Suddenly, a totally psycho drugged-up weirdo (even by Burning Man standards) appeared, running up and down the street with his arms outstretched, looking like he might stumble at any second. He was smiling but it was the same kind of smile Charles Manson might have before murdering a family. I was the recipient of an unwanted shoulder-grab before he was chased away from the feathers; later, I saw him pinned down by three guys who were attempting to calm him down.
Medical Emergencies
Which brings us to some of the dangers of Burning Man. In any environment where you mix drugs, geodesic domes and naked hippie chicks, there are going to be casualties. Black Rock City has medical facilities (as well as a group of “Black Rock City Rangers” to keep the peace) and I’m sure the people who work there have some stories. Besides drug-boy, I was also witness to seizure, or maybe a stroke, in the centre camp (a large multi-use facility with a stage, art pieces, and a coffee counter, one of the few places where you could actually purchase something). The 50-something guy was flat on his back, his righthand shaking; some medical workers soon arrived on the scene. I also heard about another incident. The builders of one of the geodesic domes (Burners love their geodesic domes; Freeman Dyson would be proud) had set up a couple of mattresses on the ground in the middle of the space, for people to fall from the dome’s nadir. According to someone who claimed to be there at the time, one guy missed the mattress and bunged up his leg pretty bad.
Survivor: Black Rock Desert
By Thursday, though, four days after my arrival, Burning Man was starting to seem like more of an endurance contest than a party. Sure, I had a gas dancing at a Devo party put on by the Mystikal Misfits on the other side of the camp…

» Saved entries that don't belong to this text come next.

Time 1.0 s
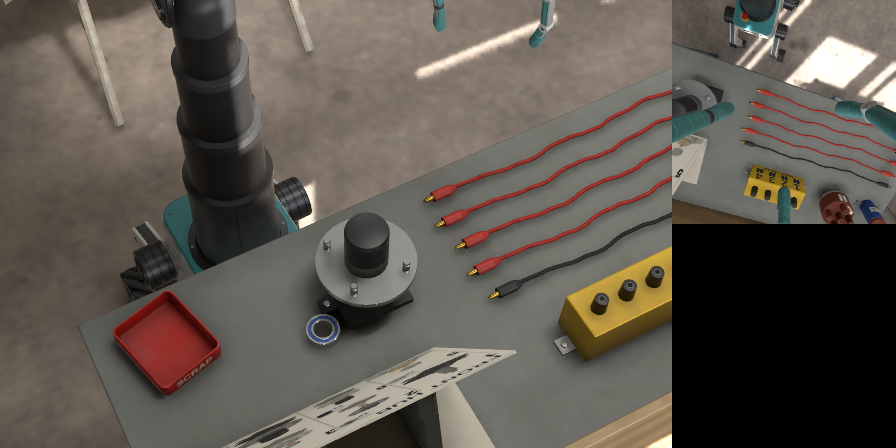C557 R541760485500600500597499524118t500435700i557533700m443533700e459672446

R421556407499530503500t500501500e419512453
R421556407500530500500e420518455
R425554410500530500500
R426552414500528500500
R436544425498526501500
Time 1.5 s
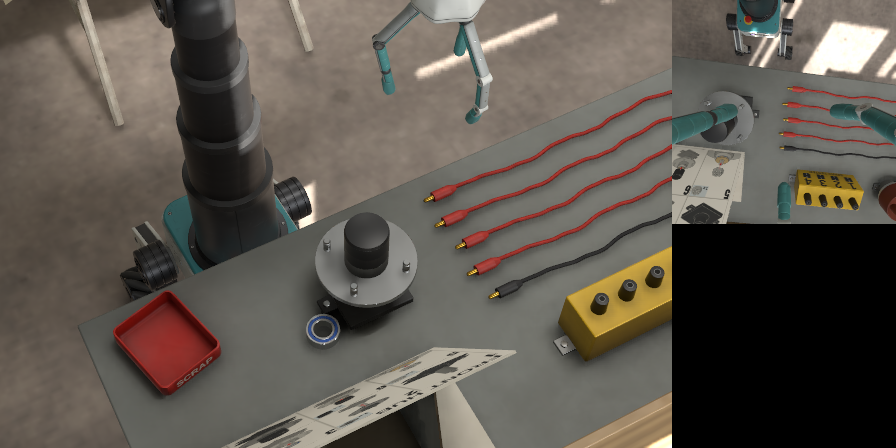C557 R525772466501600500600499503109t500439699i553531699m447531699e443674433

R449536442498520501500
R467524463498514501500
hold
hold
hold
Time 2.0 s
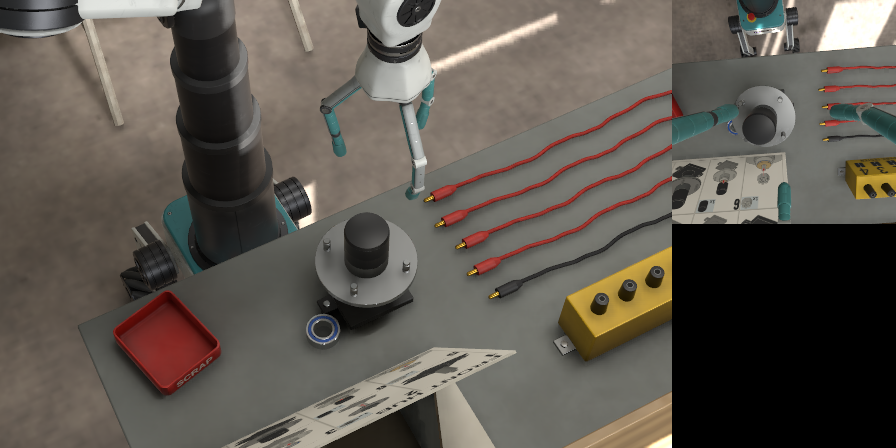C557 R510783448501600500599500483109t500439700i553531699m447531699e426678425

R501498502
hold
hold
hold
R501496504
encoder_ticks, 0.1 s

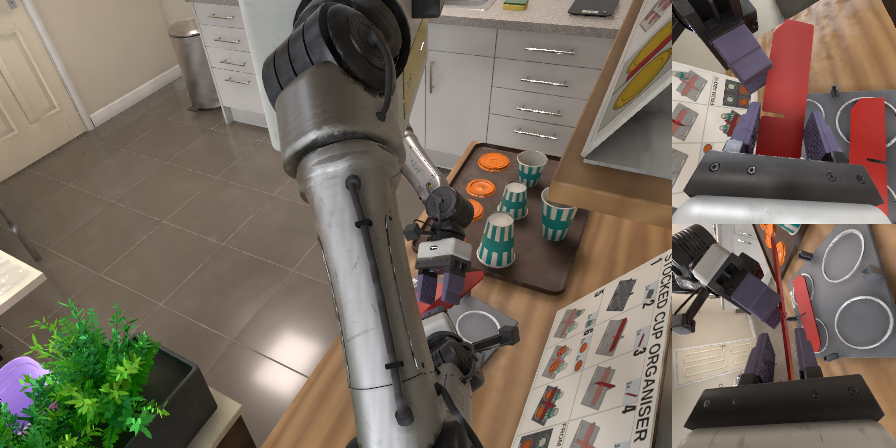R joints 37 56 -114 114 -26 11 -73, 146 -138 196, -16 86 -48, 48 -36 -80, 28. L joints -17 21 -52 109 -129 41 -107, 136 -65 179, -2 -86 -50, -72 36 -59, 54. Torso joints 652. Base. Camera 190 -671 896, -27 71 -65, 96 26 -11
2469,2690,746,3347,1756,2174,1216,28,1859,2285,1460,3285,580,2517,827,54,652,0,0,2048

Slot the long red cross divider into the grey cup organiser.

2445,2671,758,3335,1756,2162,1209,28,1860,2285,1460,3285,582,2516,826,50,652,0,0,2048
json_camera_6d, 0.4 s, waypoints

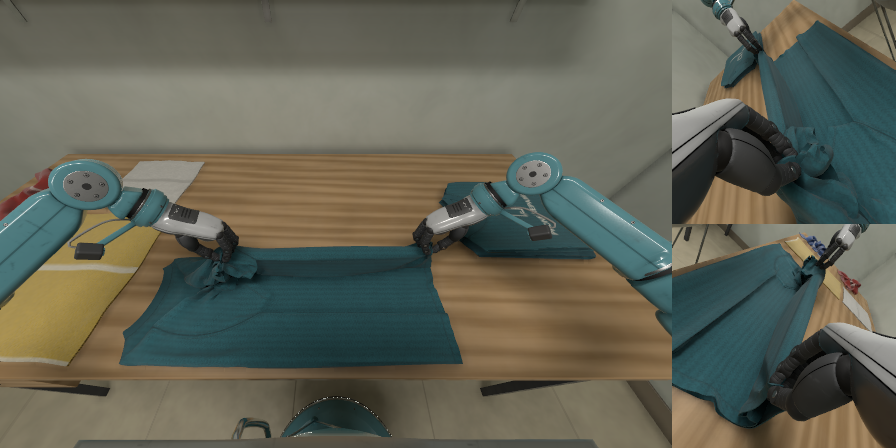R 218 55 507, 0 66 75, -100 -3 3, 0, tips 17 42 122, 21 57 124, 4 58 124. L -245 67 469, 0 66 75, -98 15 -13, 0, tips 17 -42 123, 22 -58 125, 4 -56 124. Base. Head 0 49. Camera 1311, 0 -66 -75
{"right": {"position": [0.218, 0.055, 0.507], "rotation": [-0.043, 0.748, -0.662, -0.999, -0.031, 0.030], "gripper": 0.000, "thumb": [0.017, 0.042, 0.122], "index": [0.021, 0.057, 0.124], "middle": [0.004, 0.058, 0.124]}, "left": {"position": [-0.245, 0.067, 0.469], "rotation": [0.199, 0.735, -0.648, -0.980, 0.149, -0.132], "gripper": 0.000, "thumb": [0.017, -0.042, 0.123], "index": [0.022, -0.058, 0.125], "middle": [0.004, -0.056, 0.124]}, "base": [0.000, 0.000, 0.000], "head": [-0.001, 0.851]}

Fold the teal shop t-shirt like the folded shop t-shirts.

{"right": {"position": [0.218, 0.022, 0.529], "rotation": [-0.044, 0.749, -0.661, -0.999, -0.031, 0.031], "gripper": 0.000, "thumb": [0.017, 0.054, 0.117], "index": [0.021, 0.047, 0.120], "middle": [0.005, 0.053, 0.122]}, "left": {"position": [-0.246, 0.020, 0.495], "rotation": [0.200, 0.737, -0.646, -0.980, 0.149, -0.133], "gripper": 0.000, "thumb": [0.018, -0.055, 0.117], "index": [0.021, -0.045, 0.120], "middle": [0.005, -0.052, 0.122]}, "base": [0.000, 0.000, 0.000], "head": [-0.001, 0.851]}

But my feet were cracked and sore from the alkaline dust and breaking in new sandals; it felt like everything, even my internal organs, were covered in a thin layer of playa dust; I was tired of spending half an hour making sure I had everything I might need once I left the camp; no one would sell me Ecstasy; and my bike was broken in places it used to play, to paraphrase Leonard Cohen. Maybe my spirit too, a little.
In fact, I was starting to feel a little like this guy…
So I decided that the next day, Friday, I would take care of myself. Even if that meant getting scrubbed down by strangers.